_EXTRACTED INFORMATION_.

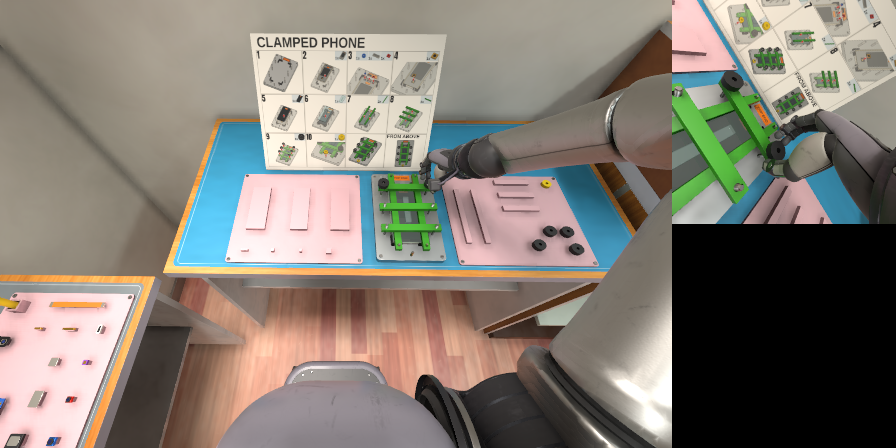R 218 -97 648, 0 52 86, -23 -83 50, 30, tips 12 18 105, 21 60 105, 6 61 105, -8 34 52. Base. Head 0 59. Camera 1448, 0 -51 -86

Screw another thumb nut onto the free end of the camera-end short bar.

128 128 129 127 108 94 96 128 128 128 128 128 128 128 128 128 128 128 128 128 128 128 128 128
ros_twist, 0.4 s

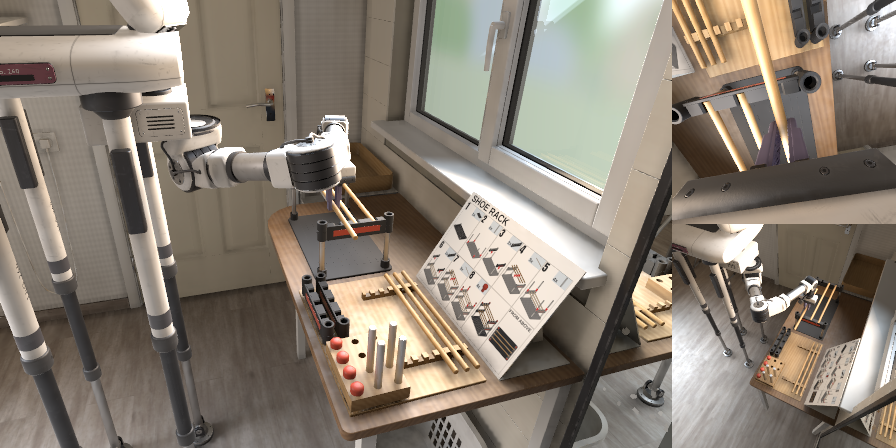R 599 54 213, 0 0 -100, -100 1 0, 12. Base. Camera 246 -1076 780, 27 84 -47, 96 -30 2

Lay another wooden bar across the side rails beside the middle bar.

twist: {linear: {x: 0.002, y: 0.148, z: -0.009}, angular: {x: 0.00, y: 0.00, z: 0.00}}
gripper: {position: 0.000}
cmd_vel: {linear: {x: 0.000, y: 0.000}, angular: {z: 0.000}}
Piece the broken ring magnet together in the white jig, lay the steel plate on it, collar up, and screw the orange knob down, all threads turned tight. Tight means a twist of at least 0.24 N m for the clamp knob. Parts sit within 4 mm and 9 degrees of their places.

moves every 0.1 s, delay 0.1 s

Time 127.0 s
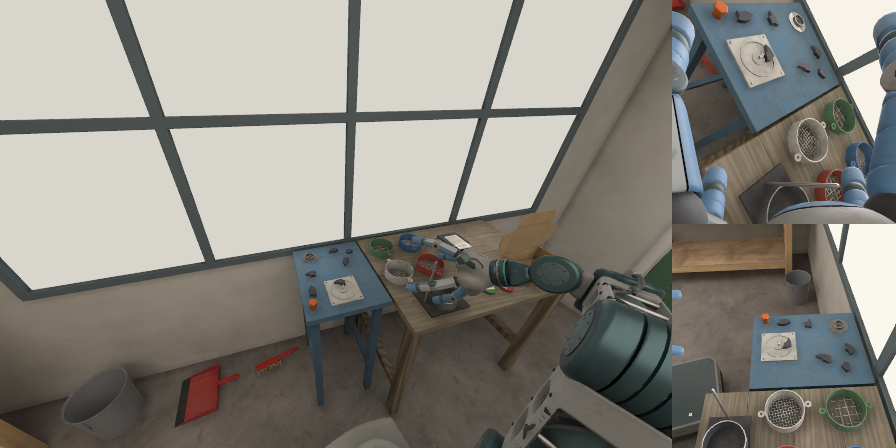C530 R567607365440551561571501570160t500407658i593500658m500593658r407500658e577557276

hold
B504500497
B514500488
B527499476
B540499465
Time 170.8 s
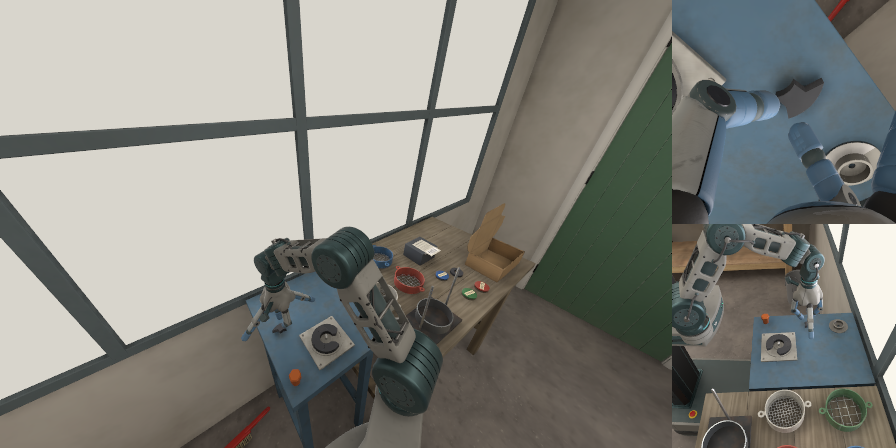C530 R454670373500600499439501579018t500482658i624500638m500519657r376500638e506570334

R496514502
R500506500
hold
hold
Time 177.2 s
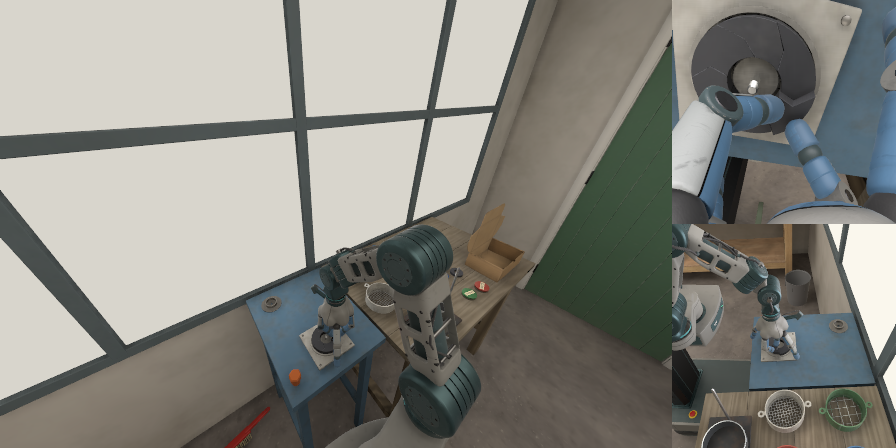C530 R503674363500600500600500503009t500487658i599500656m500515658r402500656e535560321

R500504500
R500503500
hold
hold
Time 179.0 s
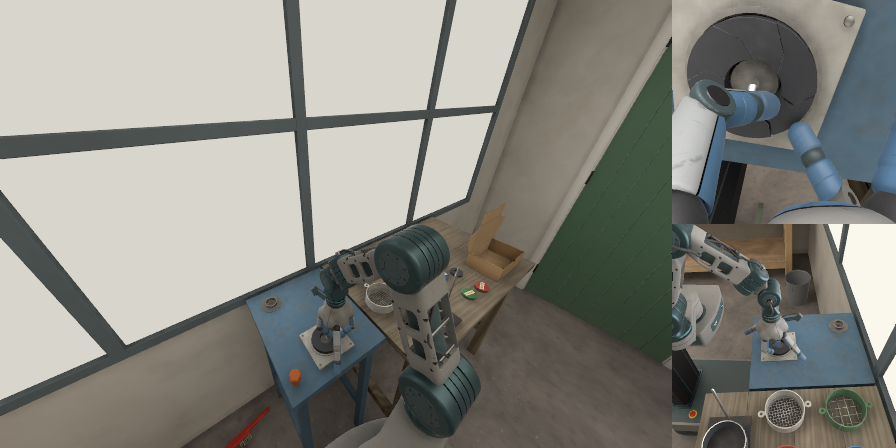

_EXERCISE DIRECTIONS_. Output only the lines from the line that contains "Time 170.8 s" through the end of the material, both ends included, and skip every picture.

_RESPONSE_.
Time 170.8 s
C530 R454670373500600499439501579018t500482658i624500638m500519657r376500638e506570334

R496514502
R500506500
hold
hold
Time 177.2 s
C530 R503674363500600500600500503009t500487658i599500656m500515658r402500656e535560321

R500504500
R500503500
hold
hold
Time 179.0 s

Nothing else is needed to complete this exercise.